A simple pendulum consists of a small sphere of mass `m` suspended by a thread of length `l`. the sphere carries a positive charge `q`. The pendulum is placed in a uniform electric field of strength `E` directed vertically upwards. With what period will the pendulum oscillate if the electrostatic force acting on the sphere is less than the gravitational force?

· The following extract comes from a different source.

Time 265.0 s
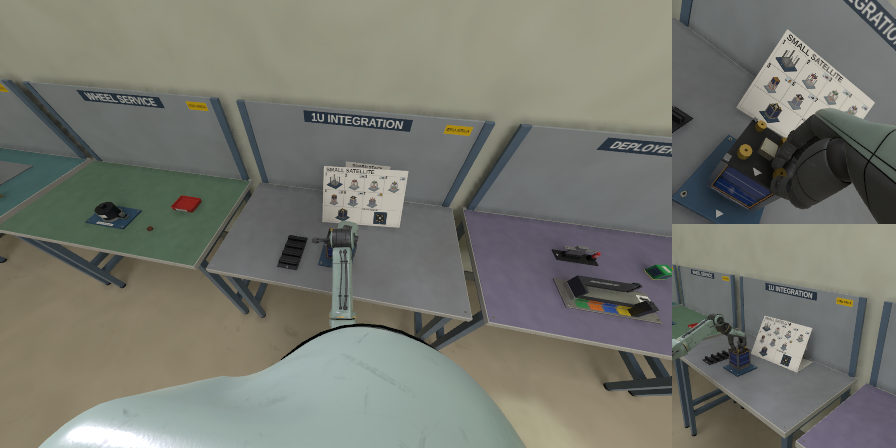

To find the period of a simple pendulum consisting of a charged sphere in a uniform electric field, we can follow these steps: ### Step-by-Step Solution: 1. **Identify Forces Acting on the Sphere**: - The gravitational force acting downwards is given by \( F_g = mg \), where \( m \) is the mass of the sphere and \( g \) is the acceleration due to gravity. - The electrostatic force acting upwards due to the electric field is given by \( F_e = qE \), where \( q \) is the charge on the sphere and \( E \) is the strength of the electric field. 2. **Determine the Net Force**: - Since the electrostatic force is less than the gravitational force, we can write the net force acting on the sphere as: \[ F_{\text{net}} = F_g - F_e = mg - qE \] 3. **Calculate Effective Acceleration**: - According to Newton's second law, the net force is also equal to the mass times the acceleration (\( F = ma \)). Thus, we can express the net force as: \[ ma = mg - qE \] - Dividing both sides by \( m \) gives us the effective acceleration: \[ a = g - \frac{qE}{m} \] - We denote this effective acceleration as \( g_{\text{effective}} \): \[ g_{\text{effective}} = g - \frac{qE}{m} \] 4. **Substitute into the Formula for Period**: - The period \( T \) of a simple pendulum is given by the formula: \[ T = 2\pi \sqrt{\frac{l}{g_{\text{effective}}}} \] - Substituting our expression for \( g_{\text{effective}} \): \[ T = 2\pi \sqrt{\frac{l}{g - \frac{qE}{m}}} \] 5. **Final Expression**: - Therefore, the period of the pendulum oscillating in the electric field is: \[ T = 2\pi \sqrt{\frac{l}{g - \frac{qE}{m}}} \]